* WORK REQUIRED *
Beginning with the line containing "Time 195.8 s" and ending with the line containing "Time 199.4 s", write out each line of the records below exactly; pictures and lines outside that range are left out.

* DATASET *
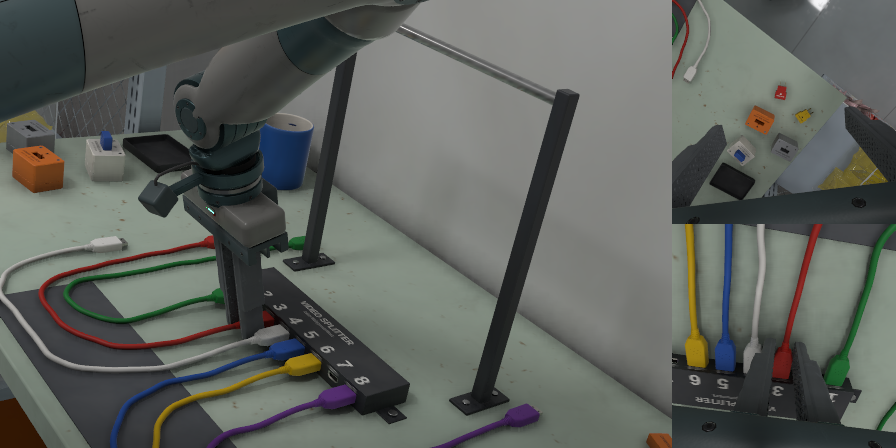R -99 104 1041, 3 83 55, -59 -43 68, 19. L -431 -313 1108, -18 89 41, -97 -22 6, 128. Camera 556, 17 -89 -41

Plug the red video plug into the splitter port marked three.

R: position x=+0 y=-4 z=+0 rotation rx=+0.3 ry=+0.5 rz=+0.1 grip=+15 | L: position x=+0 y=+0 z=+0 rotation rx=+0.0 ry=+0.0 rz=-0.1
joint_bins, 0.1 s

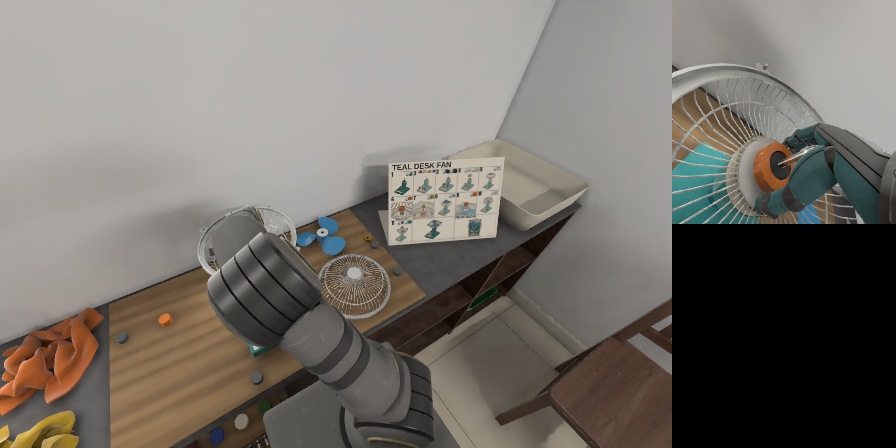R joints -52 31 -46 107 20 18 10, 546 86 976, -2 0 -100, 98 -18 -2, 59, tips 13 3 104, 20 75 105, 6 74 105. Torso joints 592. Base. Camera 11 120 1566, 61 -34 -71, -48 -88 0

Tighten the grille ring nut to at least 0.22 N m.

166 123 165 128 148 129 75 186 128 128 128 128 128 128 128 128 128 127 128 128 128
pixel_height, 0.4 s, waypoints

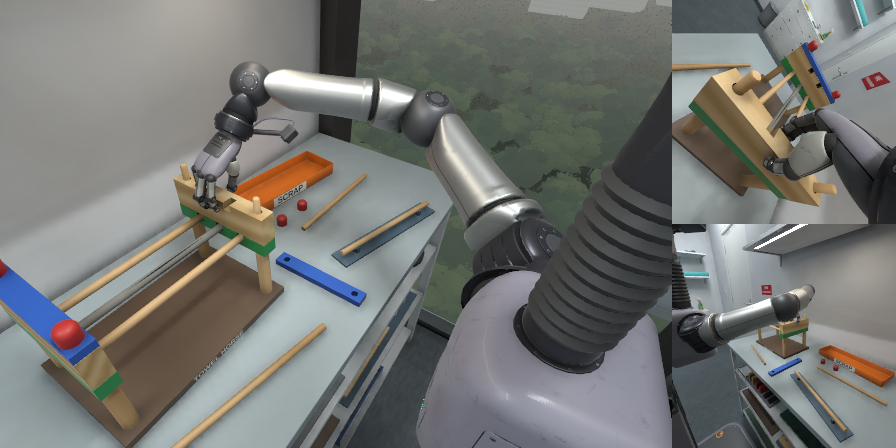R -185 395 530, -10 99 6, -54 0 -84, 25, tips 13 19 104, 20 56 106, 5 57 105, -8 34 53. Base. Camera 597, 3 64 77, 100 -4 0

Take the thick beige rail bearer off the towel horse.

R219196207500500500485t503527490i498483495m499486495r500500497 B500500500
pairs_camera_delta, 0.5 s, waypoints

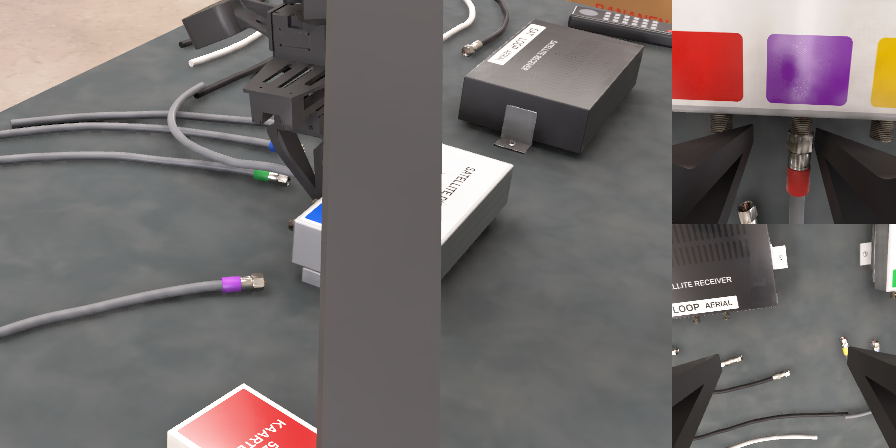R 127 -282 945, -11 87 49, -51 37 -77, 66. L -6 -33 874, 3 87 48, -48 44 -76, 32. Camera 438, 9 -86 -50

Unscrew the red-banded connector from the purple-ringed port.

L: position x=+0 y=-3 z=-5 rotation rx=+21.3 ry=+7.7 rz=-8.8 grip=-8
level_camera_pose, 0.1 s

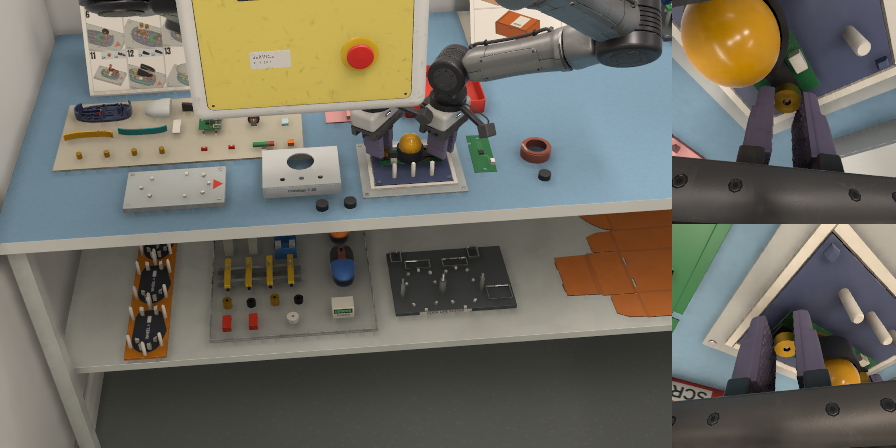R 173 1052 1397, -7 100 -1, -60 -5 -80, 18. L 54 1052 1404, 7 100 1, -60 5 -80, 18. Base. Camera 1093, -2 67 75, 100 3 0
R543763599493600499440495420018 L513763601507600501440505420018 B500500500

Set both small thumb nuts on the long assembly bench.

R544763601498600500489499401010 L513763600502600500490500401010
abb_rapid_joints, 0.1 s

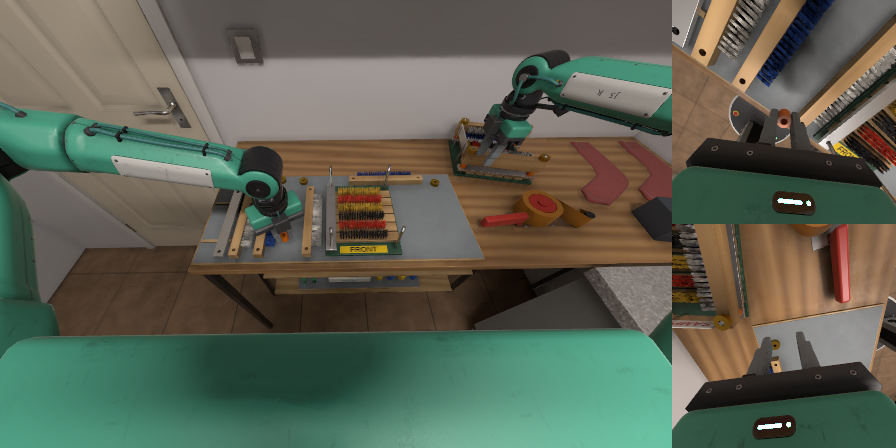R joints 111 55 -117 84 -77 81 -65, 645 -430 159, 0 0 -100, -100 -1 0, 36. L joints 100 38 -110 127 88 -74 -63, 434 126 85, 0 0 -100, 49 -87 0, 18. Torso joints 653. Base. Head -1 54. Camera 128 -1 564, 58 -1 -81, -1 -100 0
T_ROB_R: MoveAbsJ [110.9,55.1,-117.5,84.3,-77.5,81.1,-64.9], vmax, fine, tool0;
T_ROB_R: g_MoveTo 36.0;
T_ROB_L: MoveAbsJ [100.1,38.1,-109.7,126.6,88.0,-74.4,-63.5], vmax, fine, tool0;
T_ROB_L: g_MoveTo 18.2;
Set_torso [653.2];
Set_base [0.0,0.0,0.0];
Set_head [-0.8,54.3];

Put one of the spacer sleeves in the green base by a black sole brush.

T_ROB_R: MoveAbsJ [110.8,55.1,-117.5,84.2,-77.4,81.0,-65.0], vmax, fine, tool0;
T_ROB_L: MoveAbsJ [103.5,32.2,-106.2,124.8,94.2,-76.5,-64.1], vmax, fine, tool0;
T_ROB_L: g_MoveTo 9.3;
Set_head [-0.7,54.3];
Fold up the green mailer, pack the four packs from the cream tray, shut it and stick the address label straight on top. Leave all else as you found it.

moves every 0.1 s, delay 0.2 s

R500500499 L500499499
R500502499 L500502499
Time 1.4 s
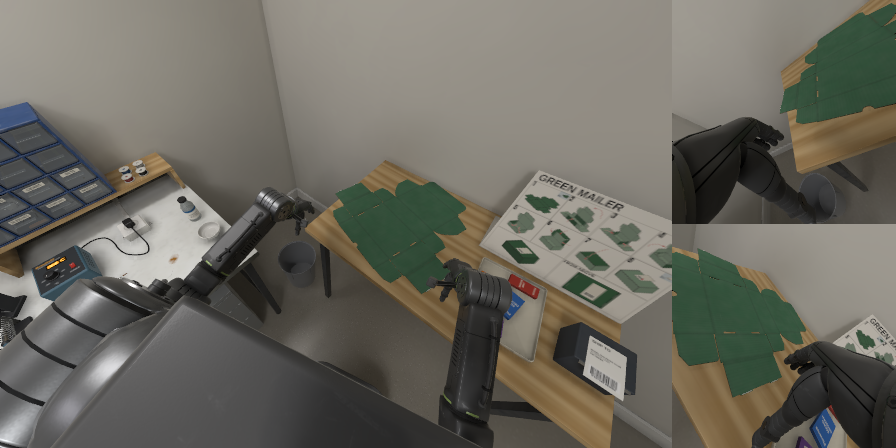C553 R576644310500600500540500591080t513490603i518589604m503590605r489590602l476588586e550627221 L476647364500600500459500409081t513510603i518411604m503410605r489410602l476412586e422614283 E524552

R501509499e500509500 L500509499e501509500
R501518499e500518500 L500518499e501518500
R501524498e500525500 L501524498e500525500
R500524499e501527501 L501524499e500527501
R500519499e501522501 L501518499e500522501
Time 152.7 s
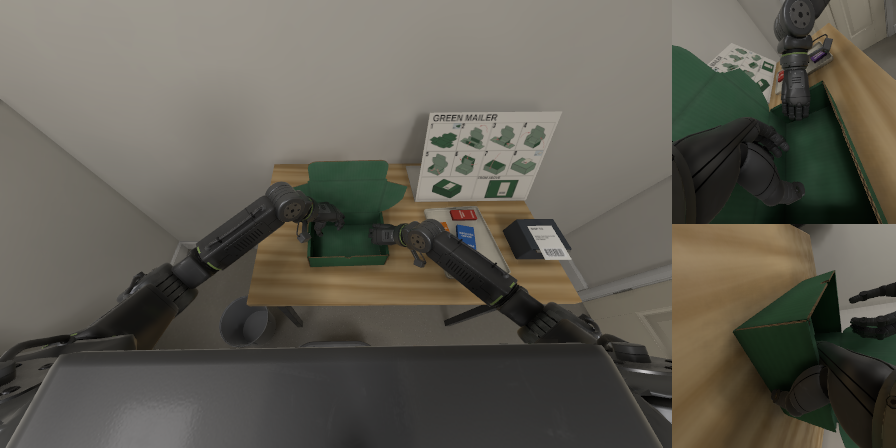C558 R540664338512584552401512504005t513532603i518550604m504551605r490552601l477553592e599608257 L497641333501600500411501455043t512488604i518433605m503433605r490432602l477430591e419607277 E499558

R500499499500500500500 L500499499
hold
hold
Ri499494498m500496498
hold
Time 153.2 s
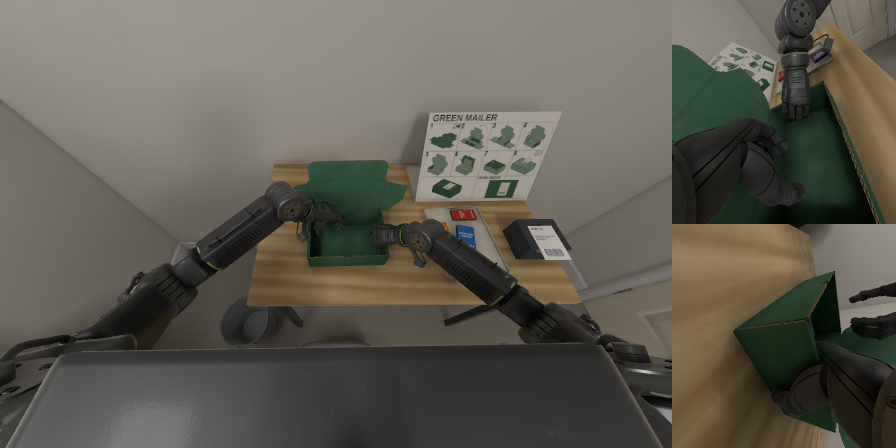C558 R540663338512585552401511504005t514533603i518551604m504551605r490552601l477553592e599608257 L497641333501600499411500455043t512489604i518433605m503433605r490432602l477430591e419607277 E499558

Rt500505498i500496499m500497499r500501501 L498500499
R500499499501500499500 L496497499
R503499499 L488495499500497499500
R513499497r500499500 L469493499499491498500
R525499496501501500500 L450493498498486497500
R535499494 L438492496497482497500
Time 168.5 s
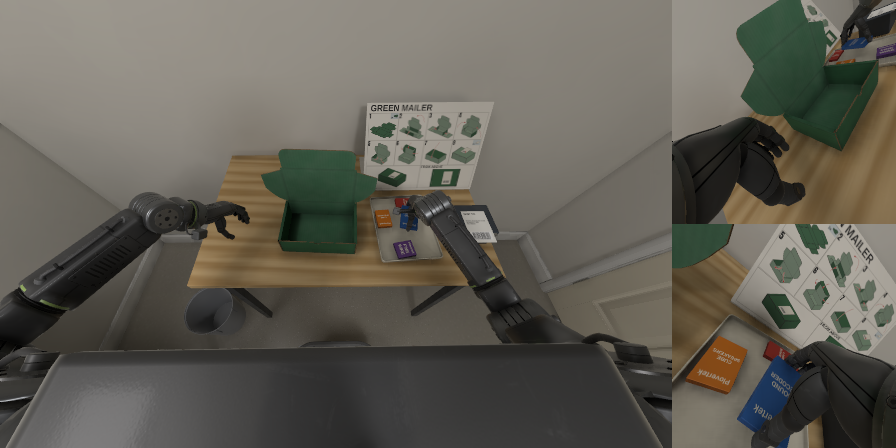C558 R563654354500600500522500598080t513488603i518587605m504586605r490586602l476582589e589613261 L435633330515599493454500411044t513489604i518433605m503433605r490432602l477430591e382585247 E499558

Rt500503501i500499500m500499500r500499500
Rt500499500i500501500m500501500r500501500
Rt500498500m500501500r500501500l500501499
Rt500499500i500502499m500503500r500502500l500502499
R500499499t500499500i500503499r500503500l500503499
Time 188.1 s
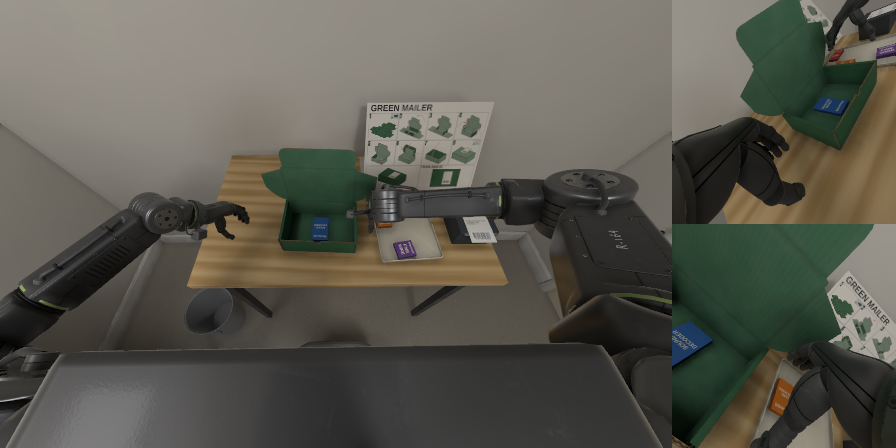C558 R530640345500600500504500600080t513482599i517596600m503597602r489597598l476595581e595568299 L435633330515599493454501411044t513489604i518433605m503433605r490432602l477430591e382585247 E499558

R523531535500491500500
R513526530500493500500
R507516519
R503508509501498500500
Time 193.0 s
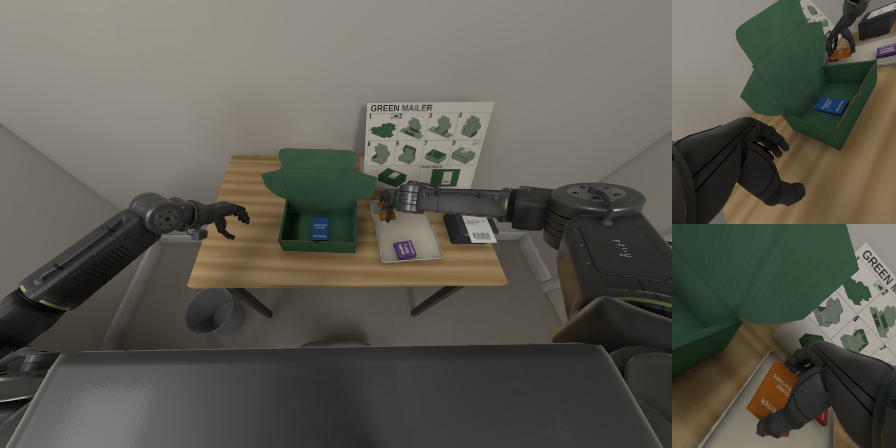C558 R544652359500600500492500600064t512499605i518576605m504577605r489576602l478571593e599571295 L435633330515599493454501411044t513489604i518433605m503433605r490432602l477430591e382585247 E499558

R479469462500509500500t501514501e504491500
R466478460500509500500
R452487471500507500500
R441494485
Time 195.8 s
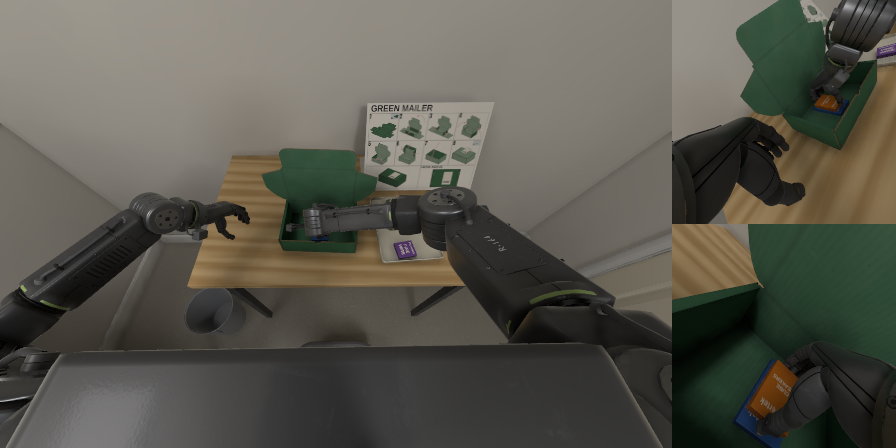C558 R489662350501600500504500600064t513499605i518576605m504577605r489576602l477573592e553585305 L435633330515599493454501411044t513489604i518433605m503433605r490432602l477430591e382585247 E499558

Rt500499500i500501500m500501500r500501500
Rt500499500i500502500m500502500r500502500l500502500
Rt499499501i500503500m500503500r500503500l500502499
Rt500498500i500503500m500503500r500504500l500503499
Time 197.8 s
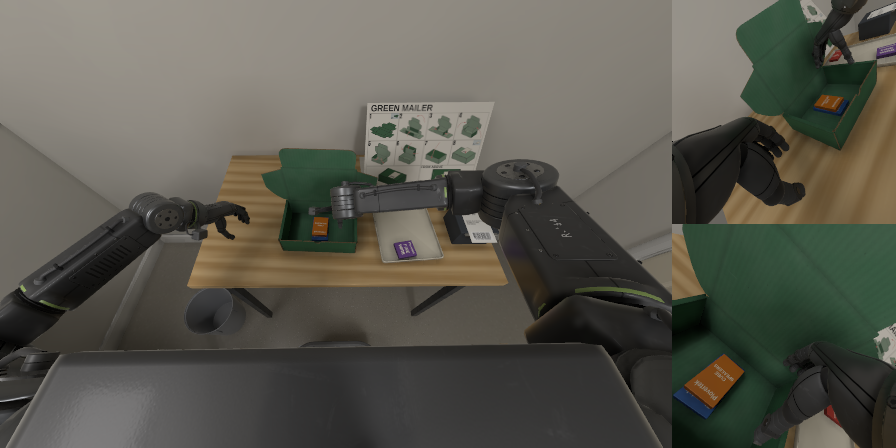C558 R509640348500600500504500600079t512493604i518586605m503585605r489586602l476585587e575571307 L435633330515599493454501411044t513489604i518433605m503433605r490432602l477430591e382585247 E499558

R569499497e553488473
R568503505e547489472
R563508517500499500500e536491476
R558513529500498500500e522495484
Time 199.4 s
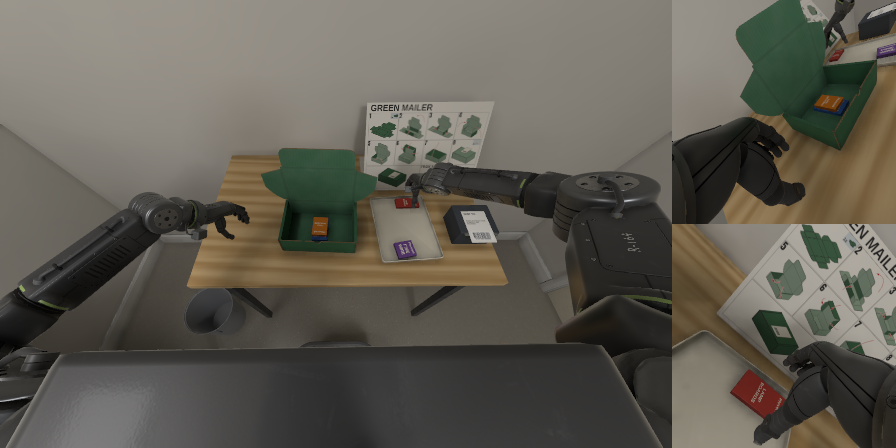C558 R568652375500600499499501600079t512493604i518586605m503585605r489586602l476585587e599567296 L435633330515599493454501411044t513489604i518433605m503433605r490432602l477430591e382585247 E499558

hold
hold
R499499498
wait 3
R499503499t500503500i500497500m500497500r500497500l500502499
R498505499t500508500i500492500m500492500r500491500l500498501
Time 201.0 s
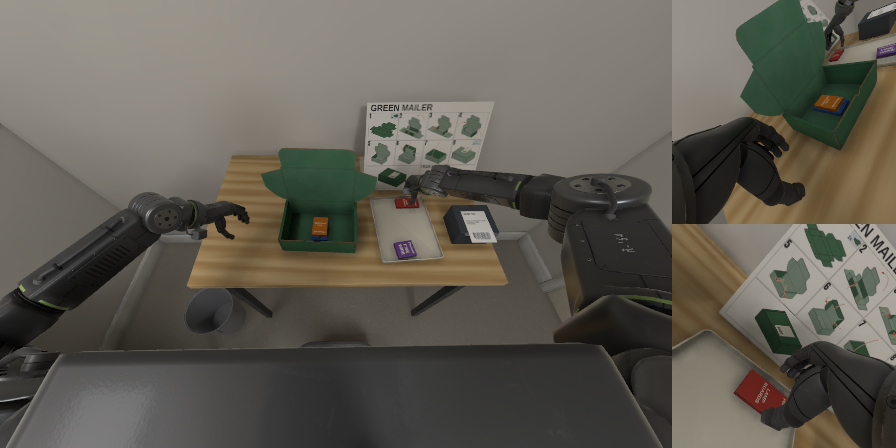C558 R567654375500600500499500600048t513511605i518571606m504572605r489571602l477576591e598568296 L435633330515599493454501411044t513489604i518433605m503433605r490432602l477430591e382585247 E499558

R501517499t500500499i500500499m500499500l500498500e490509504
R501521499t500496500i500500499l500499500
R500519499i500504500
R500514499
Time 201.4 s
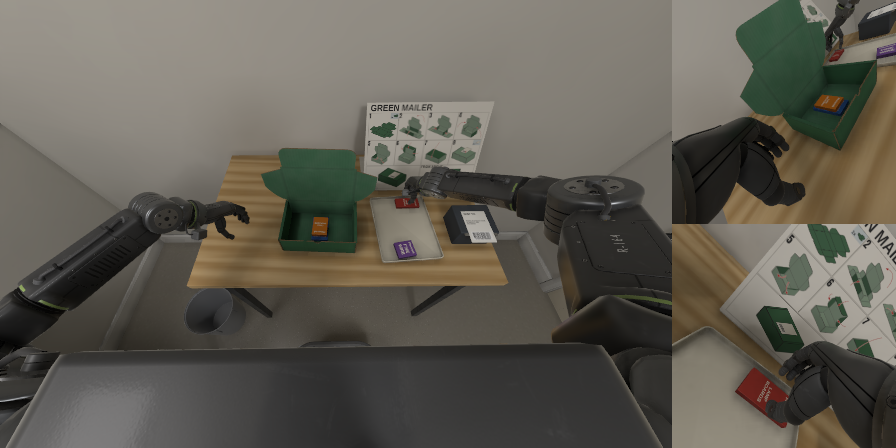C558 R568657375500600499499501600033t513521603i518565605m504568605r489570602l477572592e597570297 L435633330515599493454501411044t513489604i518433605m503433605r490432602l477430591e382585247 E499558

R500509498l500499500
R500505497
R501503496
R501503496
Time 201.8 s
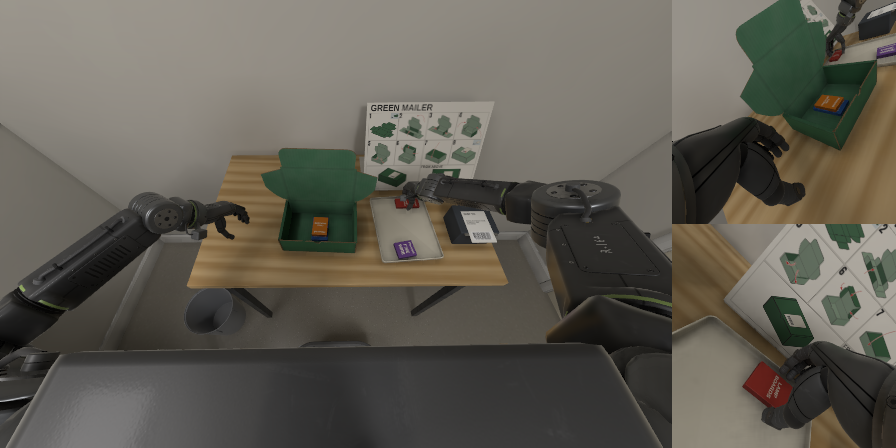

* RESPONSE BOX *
Time 195.8 s
C558 R489662350501600500504500600064t513499605i518576605m504577605r489576602l477573592e553585305 L435633330515599493454501411044t513489604i518433605m503433605r490432602l477430591e382585247 E499558

Rt500499500i500501500m500501500r500501500
Rt500499500i500502500m500502500r500502500l500502500
Rt499499501i500503500m500503500r500503500l500502499
Rt500498500i500503500m500503500r500504500l500503499
Time 197.8 s
C558 R509640348500600500504500600079t512493604i518586605m503585605r489586602l476585587e575571307 L435633330515599493454501411044t513489604i518433605m503433605r490432602l477430591e382585247 E499558

R569499497e553488473
R568503505e547489472
R563508517500499500500e536491476
R558513529500498500500e522495484
Time 199.4 s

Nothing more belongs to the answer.